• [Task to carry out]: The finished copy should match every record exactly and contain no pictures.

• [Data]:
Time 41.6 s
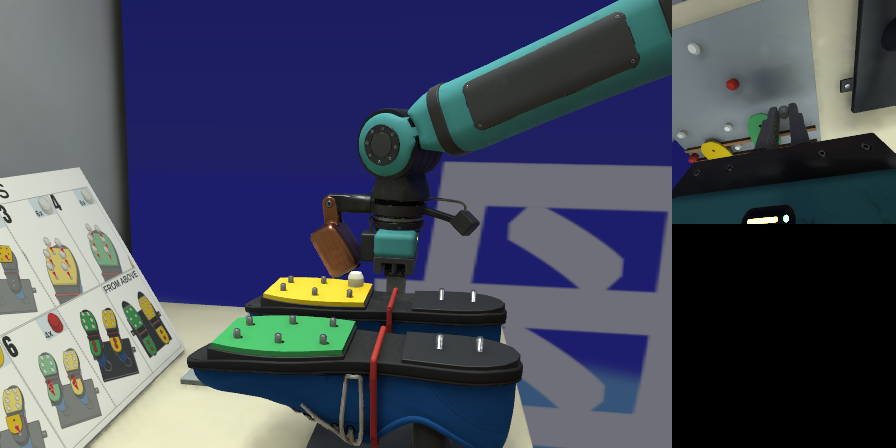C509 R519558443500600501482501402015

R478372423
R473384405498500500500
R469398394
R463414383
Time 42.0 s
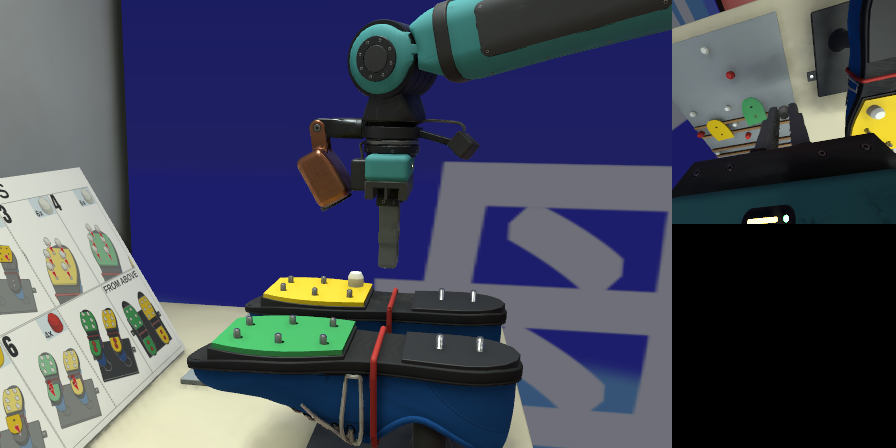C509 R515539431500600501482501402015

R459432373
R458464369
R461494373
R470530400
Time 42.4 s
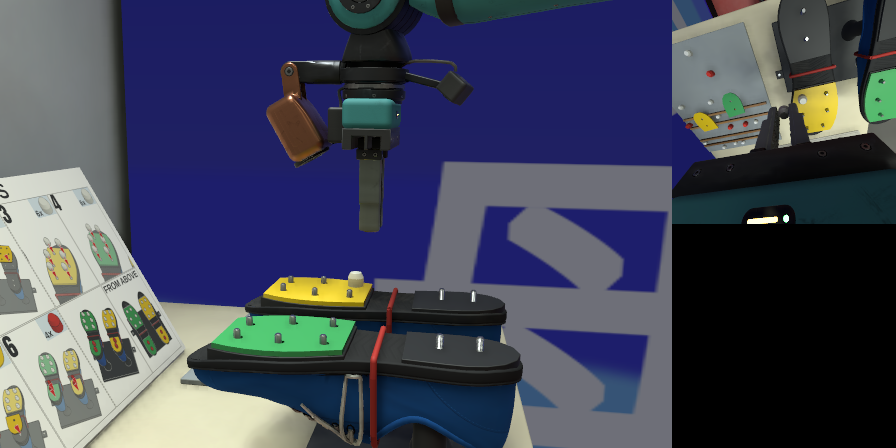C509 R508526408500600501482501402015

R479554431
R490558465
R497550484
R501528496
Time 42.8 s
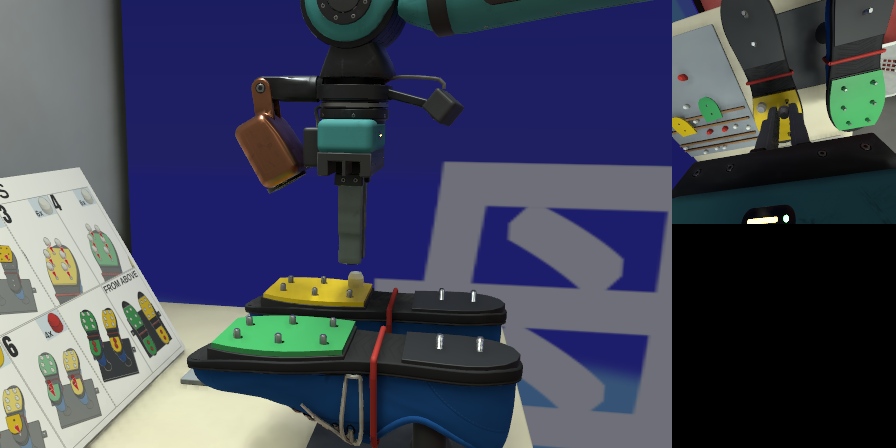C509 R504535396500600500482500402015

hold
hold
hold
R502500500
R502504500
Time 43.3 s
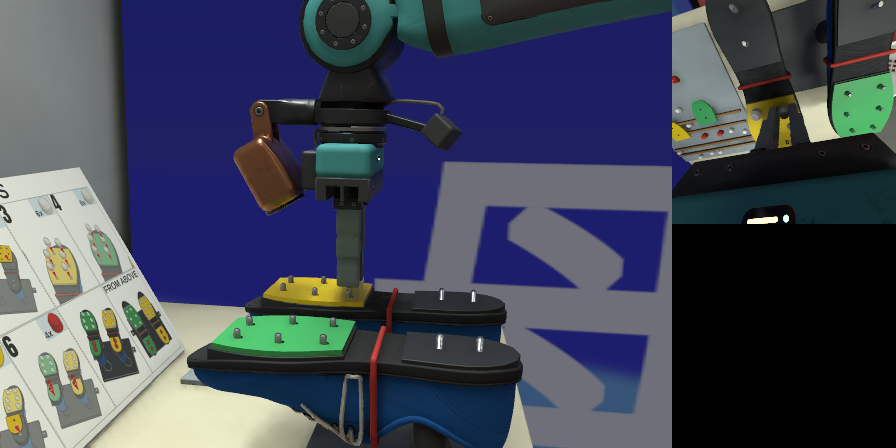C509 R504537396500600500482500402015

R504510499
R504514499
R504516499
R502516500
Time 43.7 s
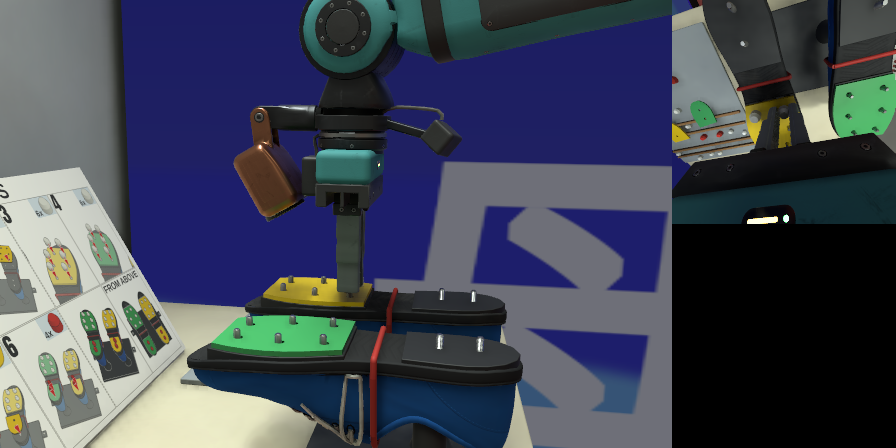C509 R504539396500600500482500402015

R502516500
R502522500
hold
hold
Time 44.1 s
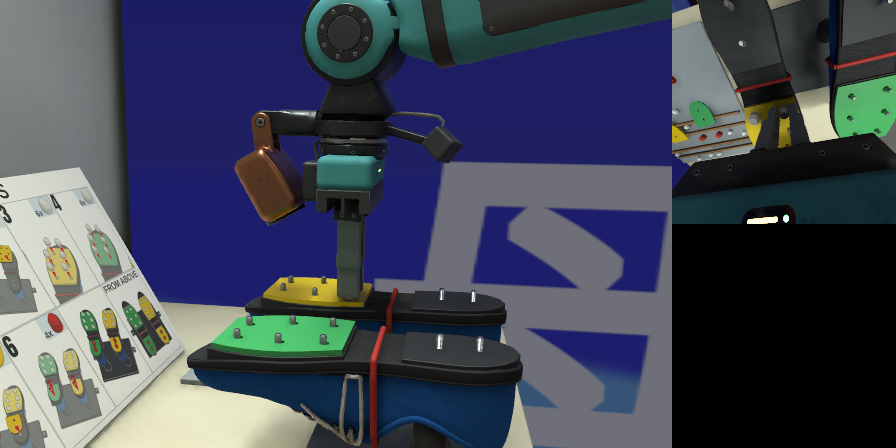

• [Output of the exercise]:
Time 41.6 s
C509 R519558443500600501482501402015

R478372423
R473384405498500500500
R469398394
R463414383
Time 42.0 s
C509 R515539431500600501482501402015

R459432373
R458464369
R461494373
R470530400
Time 42.4 s
C509 R508526408500600501482501402015

R479554431
R490558465
R497550484
R501528496
Time 42.8 s
C509 R504535396500600500482500402015

hold
hold
hold
R502500500
R502504500
Time 43.3 s
C509 R504537396500600500482500402015

R504510499
R504514499
R504516499
R502516500
Time 43.7 s
C509 R504539396500600500482500402015

R502516500
R502522500
hold
hold
Time 44.1 s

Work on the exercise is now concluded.